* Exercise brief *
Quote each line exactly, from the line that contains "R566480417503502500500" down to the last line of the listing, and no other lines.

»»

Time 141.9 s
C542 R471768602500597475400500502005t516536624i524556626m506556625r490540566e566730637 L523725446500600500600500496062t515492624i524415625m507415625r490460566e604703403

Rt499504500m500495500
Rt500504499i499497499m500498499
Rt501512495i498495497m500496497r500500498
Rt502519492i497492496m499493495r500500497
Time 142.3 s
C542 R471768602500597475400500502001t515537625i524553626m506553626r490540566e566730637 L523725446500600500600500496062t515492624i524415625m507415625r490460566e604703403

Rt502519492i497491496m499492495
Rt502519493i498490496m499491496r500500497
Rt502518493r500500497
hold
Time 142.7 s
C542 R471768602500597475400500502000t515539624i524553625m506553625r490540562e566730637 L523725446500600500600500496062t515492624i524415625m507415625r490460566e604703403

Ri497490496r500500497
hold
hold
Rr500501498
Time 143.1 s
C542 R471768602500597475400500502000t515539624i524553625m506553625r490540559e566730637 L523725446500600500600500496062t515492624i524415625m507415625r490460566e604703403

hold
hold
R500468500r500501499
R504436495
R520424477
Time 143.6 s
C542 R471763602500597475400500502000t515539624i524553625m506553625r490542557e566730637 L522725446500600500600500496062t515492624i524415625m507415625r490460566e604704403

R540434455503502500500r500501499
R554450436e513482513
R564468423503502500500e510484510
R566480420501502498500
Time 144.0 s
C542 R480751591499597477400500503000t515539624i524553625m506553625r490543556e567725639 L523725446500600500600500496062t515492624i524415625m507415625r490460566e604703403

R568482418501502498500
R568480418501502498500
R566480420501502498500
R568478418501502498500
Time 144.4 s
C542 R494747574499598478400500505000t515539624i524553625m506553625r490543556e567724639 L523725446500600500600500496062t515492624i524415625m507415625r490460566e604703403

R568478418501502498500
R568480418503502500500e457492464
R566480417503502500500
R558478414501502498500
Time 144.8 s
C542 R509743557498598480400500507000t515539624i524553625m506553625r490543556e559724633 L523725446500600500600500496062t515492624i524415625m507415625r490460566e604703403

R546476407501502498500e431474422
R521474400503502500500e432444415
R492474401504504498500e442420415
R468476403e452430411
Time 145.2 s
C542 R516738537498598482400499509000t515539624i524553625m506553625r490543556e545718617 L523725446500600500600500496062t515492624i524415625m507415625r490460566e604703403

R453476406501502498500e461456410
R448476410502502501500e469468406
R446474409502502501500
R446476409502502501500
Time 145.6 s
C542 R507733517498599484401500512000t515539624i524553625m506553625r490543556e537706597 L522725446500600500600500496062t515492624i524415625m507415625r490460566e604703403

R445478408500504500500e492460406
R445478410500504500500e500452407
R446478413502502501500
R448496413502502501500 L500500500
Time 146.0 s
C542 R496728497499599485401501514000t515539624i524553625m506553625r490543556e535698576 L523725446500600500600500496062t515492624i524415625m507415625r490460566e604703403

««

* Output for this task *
R566480417503502500500
R558478414501502498500
Time 144.8 s
C542 R509743557498598480400500507000t515539624i524553625m506553625r490543556e559724633 L523725446500600500600500496062t515492624i524415625m507415625r490460566e604703403

R546476407501502498500e431474422
R521474400503502500500e432444415
R492474401504504498500e442420415
R468476403e452430411
Time 145.2 s
C542 R516738537498598482400499509000t515539624i524553625m506553625r490543556e545718617 L523725446500600500600500496062t515492624i524415625m507415625r490460566e604703403

R453476406501502498500e461456410
R448476410502502501500e469468406
R446474409502502501500
R446476409502502501500
Time 145.6 s
C542 R507733517498599484401500512000t515539624i524553625m506553625r490543556e537706597 L522725446500600500600500496062t515492624i524415625m507415625r490460566e604703403

R445478408500504500500e492460406
R445478410500504500500e500452407
R446478413502502501500
R448496413502502501500 L500500500
Time 146.0 s
C542 R496728497499599485401501514000t515539624i524553625m506553625r490543556e535698576 L523725446500600500600500496062t515492624i524415625m507415625r490460566e604703403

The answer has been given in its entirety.